Researchers at Aalto University and the University of Luxembourg report they have developed a new machine learning model that will help identify small molecules, with applications in medicine, drug discovery, and environmental chemistry.
Their findings, “Joint structural annotation of small molecules using liquid chromatography retention order and tandem mass spectrometry data,” were published in the journal Nature Machine Intelligence.
“Structural annotation of small molecules in biological samples remains a key bottleneck in untargeted metabolomics, despite rapid progress in predictive methods and tools during the past decade,” wrote the researchers. “Liquid chromatography–tandem mass spectrometry, one of the most widely used analysis platforms, can detect thousands of molecules in a sample, the vast majority of which remain unidentified even with best-of-class methods. Here we present LC-MS2Struct, a machine learning framework for structural annotation of small-molecule data arising from liquid chromatography–tandem mass spectrometry (LC-MS2) measurements.”
“Even the best methods can’t identify more than 40% of the molecules in samples without making some additional assumptions about the candidate molecules,” explained Juho Rousu, PhD, professor of computer science at Aalto University.
The new approach may be able to identify metabolic disorders, such as diabetes, or even cancer.
“Our research shows that while absolute retention times may vary, the retention order is stable across measurements by different labs,” said Eric Bach, a machine learning & bioinformatics doctoral student at Aalto University. “This allowed us to merge all publicly available data on metabolites for the first time ever and feed it into our machine learning model.”

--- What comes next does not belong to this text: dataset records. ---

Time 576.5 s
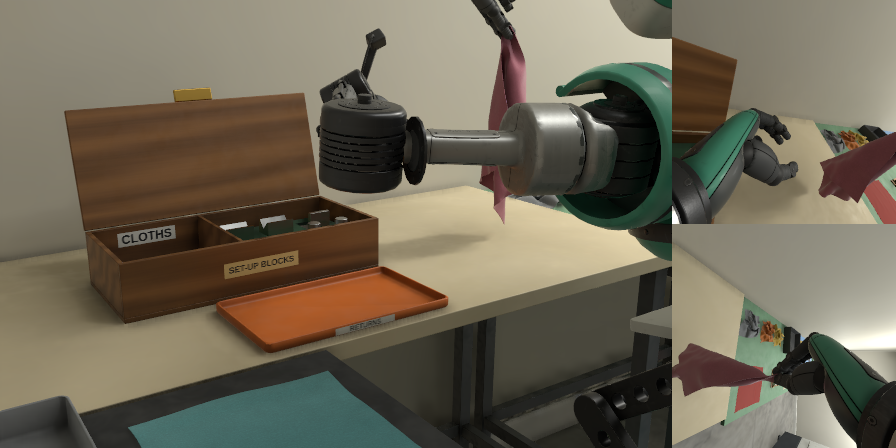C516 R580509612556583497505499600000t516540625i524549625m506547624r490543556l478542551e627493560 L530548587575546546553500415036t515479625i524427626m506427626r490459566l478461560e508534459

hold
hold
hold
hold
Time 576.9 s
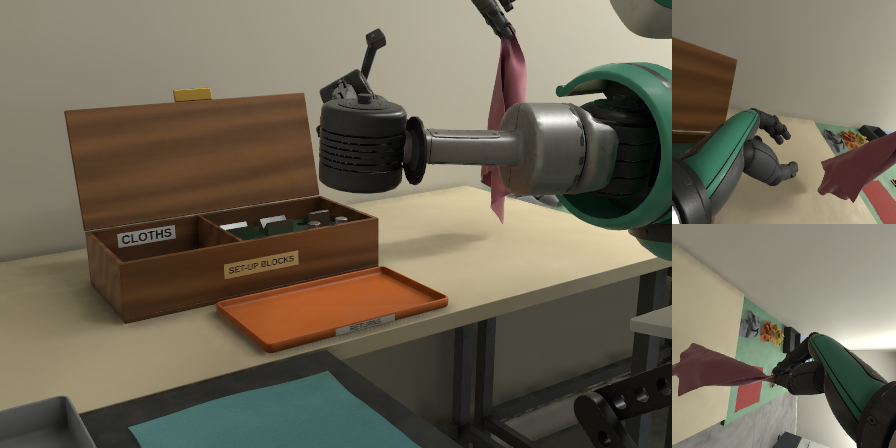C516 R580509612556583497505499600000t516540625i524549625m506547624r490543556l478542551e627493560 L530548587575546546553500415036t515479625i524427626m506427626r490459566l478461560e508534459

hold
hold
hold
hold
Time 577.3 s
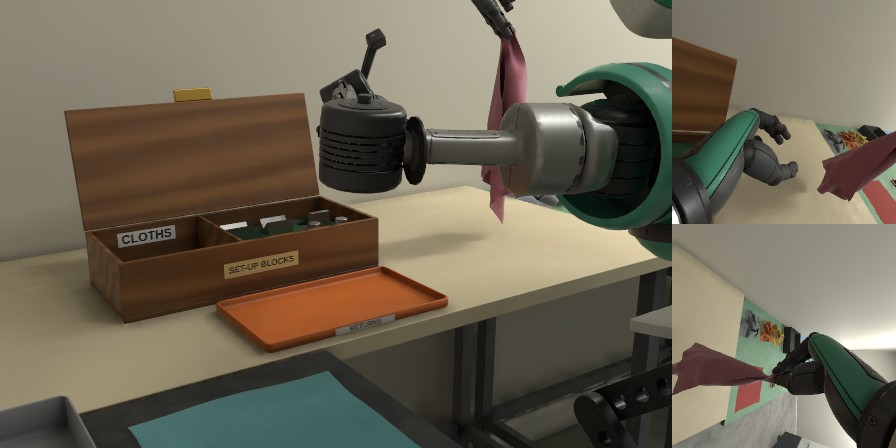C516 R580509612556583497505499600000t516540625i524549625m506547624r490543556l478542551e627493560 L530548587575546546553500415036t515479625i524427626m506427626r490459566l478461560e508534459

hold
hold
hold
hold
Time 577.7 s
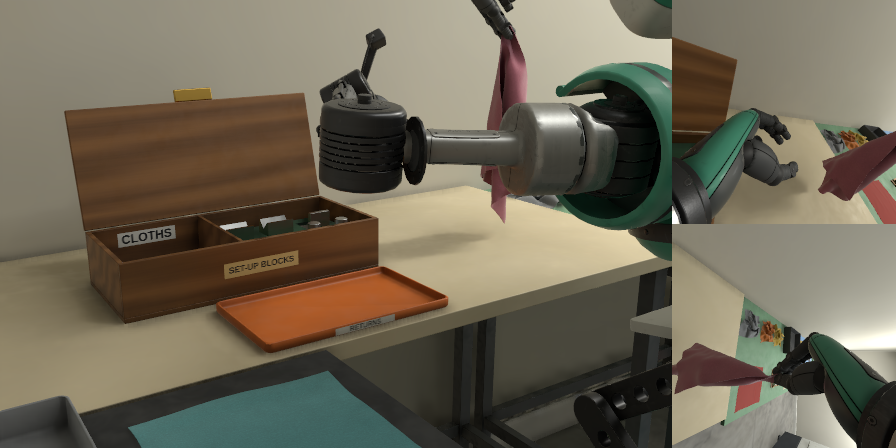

“The fact that using stereochemistry improved the identification performance is a revelation for all developers of metabolite identification methods,” said Emma Schymanski, PhD, associate professor at the Luxembourg Centre for Systems Biomedicine (LCSB) of the University of Luxembourg. “This method could also be used to help identify and trace micropollutants in the environment or characterize new metabolites in plant cells.”